I want us to use the rest of the year 2025 to evaluate and think. The curl bounty program continues to run and we deal with everything as before while we ponder about what we can and should do to improve the situation. For the sanity of the curl security team members.

We need to reduce the amount of sand in the machine. We must do something to drastically reduce the temptation for users to submit low quality reports. Be it with AI or without AI.

The curl security team consists of seven team members. I encourage the others to also chime in to back me up (so that we act right in each case). Every report thus engages 3-4 persons. Perhaps for 30 minutes, sometimes up to an hour or three. Each.

I personally spend an insane amount of time on curl already, wasting three hours still leaves time for other things. My fellows however are not full time on curl. They might only have three hours per week for curl. Not to mention the emotional toll it takes to deal with these mind-numbing stupidities.

Times eight the last week alone.

Reputation doesn’t help

On HackerOne the users get their reputation lowered when we close reports as not applicable. That is only really a mild “threat” to experienced HackerOne participants. For new users on the platform that is mostly a pointless exercise as they can just create a new account next week. Banning those users is similarly a rather toothless threat.

Besides, there seem to be so many so even if one goes away, there are a thousand more.

HackerOne

It is not super obvious to me exactly how HackerOne should change to help us combat this. It is however clear that we need them to do something. Offer us more tools and knobs to tweak, to save us from drowning. If we are to keep the program with them.

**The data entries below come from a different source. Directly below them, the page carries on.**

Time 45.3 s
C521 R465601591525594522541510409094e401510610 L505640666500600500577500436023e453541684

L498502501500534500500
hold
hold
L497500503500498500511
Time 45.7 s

I have yet again reached out. We will just have to see where that takes us.

Possible routes forward

People mention charging a fee for the right to submit a security vulnerability (that could be paid back if a proper report). That would probably slow them down significantly sure, but it seems like a rather hostile way for an Open Source project that aims to be as open and available as possible. Not to mention that we don’t have any current infrastructure setup for this – and neither does HackerOne. And managing money is painful.

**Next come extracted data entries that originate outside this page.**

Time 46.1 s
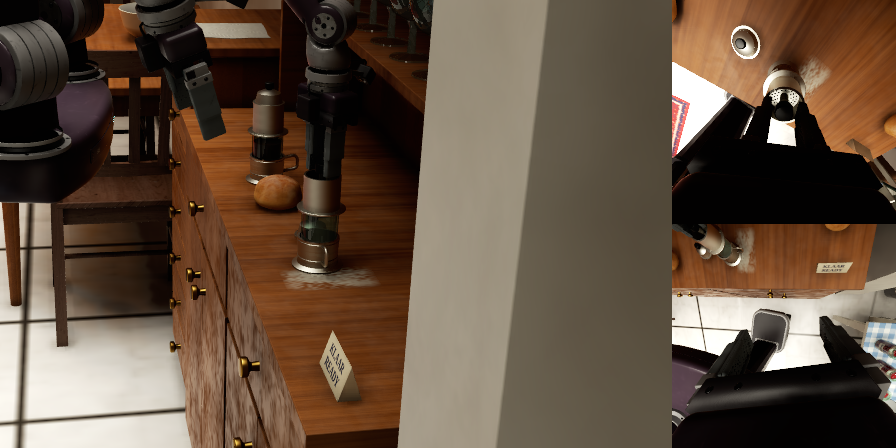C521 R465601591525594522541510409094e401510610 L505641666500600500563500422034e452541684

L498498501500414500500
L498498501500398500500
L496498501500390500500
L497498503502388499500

Dropping the monetary reward part would make it much less interesting for the general populace to do random AI queries in desperate attempts to report something that could generate income. It of course also removes the traction for some professional and highly skilled security researchers, but maybe that is a hit we can/must take?

As a lot of these reporters seem to genuinely think they help out, apparently blatantly tricked by the marketing of the AI hype-machines, it is not certain that removing the money from the table is going to completely stop the flood. We need to be prepared for that as well. Let’s burn that bridge if we get to it.

The AI slop list

If you are still innocently unaware of what AI slop means in the context of security reports, I have collected a list of a number of reports submitted to curl that help showcase. Here’s a snapshot of the list from today:

  1. [Critical] Curl CVE-2023-38545 vulnerability code changes are disclosed on the internet. #2199174
  2. Buffer Overflow Vulnerability in WebSocket Handling #2298307
  3. Exploitable Format String Vulnerability in curl_mfprintf Function #2819666
  4. Buffer overflow in strcpy #2823554
  5. Buffer Overflow Vulnerability in strcpy() Leading to Remote Code Execution #2871792
  6. Buffer Overflow Risk in Curl_inet_ntop and inet_ntop4 #2887487
  7. bypass of this Fixed #2437131 [ Inadequate Protocol Restriction Enforcement in curl ] #2905552
  8. Hackers Attack Curl Vulnerability Accessing Sensitive Information #2912277
  9. (“possible”) UAF #2981245
  10. Path Traversal Vulnerability in curl via Unsanitized IPFS_PATH Environment Variable #3100073
  11. Buffer Overflow in curl MQTT Test Server (tests/server/mqttd.c) via Malicious CONNECT Packet #3101127
  12. Use of a Broken or Risky Cryptographic Algorithm (CWE-327) in libcurl #3116935
  13. Double Free Vulnerability in libcurl Cookie Management (cookie.c) #3117697
  14. HTTP/2 CONTINUATION Flood Vulnerability #3125820
  15. HTTP/3 Stream Dependency Cycle Exploit #3125832
  16. Memory Leak #3137657
  17. Memory Leak in libcurl via Location Header Handling (CWE-770) #3158093
  18. Stack-based Buffer Overflow in TELNET NEW_ENV Option Handling #3230082
  19. HTTP Proxy Bypass via CURLOPT_CUSTOMREQUEST Verb Tunneling #3231321
  20. Use-After-Free in OpenSSL Keylog Callback via SSL_get_ex_data() in libcurl #3242005
  21. HTTP Request Smuggling Vulnerability Analysis – cURL Security Report #3249936

more views on curl vulnerabilities

This is an intersection of two of my obsessions: graphs and vulnerability data for the curl project.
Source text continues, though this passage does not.